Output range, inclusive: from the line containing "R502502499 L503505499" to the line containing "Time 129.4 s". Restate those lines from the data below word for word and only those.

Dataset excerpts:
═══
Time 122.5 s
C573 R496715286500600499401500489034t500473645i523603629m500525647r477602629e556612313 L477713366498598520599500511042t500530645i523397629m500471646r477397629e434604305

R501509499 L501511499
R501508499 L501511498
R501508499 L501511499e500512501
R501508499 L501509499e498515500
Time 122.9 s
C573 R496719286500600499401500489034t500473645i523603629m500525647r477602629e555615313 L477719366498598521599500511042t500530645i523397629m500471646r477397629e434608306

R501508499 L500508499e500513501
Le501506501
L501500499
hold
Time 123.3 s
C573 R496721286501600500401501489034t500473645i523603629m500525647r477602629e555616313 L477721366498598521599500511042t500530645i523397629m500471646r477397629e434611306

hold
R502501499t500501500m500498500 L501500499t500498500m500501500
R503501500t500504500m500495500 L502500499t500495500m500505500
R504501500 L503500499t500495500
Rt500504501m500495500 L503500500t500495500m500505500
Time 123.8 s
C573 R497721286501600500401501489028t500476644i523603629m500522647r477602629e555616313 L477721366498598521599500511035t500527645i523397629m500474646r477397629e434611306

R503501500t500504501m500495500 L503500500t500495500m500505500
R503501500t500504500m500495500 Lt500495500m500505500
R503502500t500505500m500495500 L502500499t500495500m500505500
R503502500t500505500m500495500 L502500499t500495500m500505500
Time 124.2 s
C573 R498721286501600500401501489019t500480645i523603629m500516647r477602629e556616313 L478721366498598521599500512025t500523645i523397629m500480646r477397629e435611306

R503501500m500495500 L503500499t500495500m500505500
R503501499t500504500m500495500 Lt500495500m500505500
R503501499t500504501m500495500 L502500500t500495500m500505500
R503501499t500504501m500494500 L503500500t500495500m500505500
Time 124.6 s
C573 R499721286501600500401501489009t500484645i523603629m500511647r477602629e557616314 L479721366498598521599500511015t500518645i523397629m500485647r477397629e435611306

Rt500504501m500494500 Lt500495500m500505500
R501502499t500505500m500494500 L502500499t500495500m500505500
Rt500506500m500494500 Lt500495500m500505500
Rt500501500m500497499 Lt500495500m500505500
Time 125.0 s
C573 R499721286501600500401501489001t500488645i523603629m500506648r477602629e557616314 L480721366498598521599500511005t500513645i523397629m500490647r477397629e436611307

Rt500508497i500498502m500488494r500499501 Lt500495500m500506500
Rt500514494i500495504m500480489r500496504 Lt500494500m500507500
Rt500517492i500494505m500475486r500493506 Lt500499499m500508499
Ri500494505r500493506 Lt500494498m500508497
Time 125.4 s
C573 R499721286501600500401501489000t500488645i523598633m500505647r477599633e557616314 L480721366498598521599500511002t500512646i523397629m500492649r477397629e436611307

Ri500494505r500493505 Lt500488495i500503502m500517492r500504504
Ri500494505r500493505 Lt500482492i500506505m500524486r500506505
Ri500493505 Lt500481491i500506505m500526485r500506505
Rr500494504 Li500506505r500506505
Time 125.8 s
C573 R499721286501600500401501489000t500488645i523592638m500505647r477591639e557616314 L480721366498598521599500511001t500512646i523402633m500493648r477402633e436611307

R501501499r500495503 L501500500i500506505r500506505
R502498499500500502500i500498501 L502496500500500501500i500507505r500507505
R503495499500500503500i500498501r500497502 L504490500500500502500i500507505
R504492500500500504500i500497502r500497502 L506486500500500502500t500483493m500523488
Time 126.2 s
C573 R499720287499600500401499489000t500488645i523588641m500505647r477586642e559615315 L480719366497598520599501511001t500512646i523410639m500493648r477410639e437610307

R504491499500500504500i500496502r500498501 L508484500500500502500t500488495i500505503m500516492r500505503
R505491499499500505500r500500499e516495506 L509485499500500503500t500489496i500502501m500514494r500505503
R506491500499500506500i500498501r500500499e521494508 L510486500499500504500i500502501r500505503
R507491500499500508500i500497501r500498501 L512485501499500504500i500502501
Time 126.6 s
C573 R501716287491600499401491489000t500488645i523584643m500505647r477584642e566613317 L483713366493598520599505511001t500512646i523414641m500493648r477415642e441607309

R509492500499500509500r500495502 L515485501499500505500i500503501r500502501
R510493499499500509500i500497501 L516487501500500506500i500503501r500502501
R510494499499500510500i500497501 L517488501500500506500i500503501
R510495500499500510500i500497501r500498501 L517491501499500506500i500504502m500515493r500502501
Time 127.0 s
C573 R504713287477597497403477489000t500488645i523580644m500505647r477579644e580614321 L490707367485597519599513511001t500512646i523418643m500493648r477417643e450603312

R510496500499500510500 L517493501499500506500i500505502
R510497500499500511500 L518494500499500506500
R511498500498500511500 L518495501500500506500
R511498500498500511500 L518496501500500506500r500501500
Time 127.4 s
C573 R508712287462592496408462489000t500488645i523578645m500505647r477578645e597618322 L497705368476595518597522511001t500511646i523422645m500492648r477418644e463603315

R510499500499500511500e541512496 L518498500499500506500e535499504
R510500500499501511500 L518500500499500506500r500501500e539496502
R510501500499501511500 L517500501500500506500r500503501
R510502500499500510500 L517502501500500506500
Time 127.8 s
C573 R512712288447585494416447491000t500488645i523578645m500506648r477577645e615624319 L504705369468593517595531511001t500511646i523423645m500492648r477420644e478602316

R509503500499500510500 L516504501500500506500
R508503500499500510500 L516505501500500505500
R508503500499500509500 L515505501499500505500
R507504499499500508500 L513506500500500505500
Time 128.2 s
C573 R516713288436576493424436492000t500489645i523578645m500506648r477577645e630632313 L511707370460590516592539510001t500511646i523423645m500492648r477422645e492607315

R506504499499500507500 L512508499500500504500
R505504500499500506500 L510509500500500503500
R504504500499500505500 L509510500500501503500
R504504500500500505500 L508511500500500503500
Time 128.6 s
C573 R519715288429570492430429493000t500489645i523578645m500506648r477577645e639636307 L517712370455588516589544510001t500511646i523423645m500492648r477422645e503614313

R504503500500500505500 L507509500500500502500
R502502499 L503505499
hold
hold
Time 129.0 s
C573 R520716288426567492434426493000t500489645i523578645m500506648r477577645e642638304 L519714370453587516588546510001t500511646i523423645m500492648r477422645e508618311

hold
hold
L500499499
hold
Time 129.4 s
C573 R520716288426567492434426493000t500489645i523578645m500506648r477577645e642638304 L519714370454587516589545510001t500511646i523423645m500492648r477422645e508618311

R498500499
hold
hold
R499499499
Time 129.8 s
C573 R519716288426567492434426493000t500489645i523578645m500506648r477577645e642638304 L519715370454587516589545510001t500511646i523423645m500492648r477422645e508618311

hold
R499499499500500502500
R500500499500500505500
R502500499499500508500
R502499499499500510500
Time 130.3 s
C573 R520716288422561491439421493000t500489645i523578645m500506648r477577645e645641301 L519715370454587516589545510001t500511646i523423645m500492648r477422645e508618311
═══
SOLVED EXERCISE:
R502502499 L503505499
hold
hold
Time 129.0 s
C573 R520716288426567492434426493000t500489645i523578645m500506648r477577645e642638304 L519714370453587516588546510001t500511646i523423645m500492648r477422645e508618311

hold
hold
L500499499
hold
Time 129.4 s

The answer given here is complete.